Tsongas: If lawyers could talk to jurors more frequently than they often get a chance to do, what do you think they would come away with an understanding of?
Alsdorf: I’d say two things. Number one, your level of polish doesn’t matter. Number two, honesty does. Jurors are bothered when they are concerned they are being misled. Integrity matters. They need to know that what you are saying can be relied on, and that what you said in opening ended up in the way you presented your case. All the flash in the world won’t help if they think you are dishonest. And, frankly, they are suspicious of people who are too smooth.
Tsongas: Is there anything else that you would add; things that they dislike about attorneys?
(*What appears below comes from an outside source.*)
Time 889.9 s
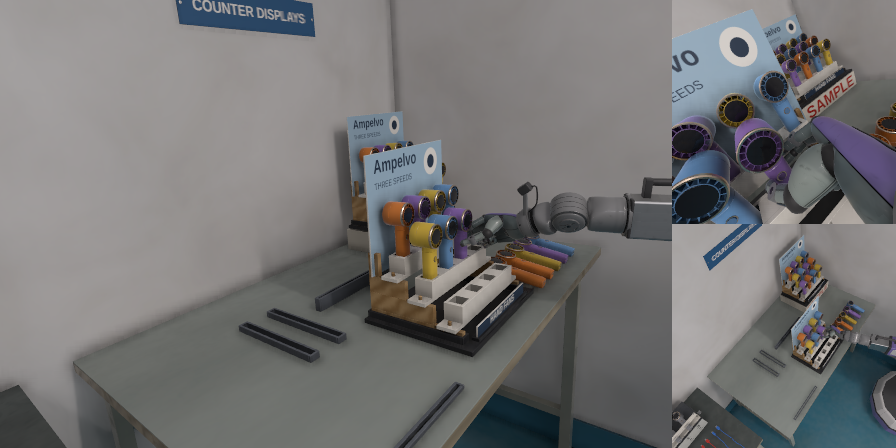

Alsdorf: I would just emphasize that most young attorneys worry about their polish or their performance or their style in court. I have never seen a jury swayed by that. Obviously jurors respond to your comfort level in the courtroom, but they care more about the attorney being prepared and honest, not whether you can imitate Jerry Spence or some of the other flamboyant people. You have got to be who you are.
Tsongas: Do you have any advice for examination, either direct or cross?
Alsdorf: Be prepared. Be polite. Don’t be harsh. Jurors do not like attorneys attacking witnesses. And, if a witness does deserve to be attacked, the jury will pick up on it on their own. It is much better to allow a witness to self-destruct than to think you can, by yourself, take out a bad witness by hostile words. Let their own words take them down.
Tsongas: What is your take on the use of “shadow jurors” giving feedback to the attorneys? Do you have any deep concerns?
Alsdorf: I think the one case I had that went on for three months there were shadow jurors present the whole time. It actually helped the attorneys understand what was missing from their presentations and what was confusing. So it can be helpful. (See Sidebar: Shadow Juries.)
I would say, though, that the practice of letting jurors ask questions may make shadow juries less necessary. I initially thought that letting jurors ask questions was a bad idea, that it would turn jurors into advocates. But if the jury is properly oriented, they will understand they are to be neutral and fair. My experience is that jurors virtually always ask very good questions. They pick up on things that lawyers have overlooked. By asking questions, the jury helps the lawyers fine-tune their case. Basically that is one of the primary functions that have been provided by shadow juries in the past. But now you are getting the reaction of the real jury that you are actually trying the case to. I’ve become a real fan of jurors asking questions [in court].
Tsongas: What do you find most effective in opening and/or closing in terms of strategy?
Alsdorf: Be concise and don’t talk down to the jury. Also, tell a story. I’ve seen cases where attorneys make all the proper arguments, but they are all technical, legal arguments and they don’t really cause people to follow along. Go back to the idea of acting like you are talking to your neighbor. If you had not a half an hour to bore your neighbors to tears, but you had three to five minutes to tell your neighbor what your case is about and why you should win, how would you do it? If you think about that and can answer it in three to five minutes, you’ll do well; you’ll do a great closing.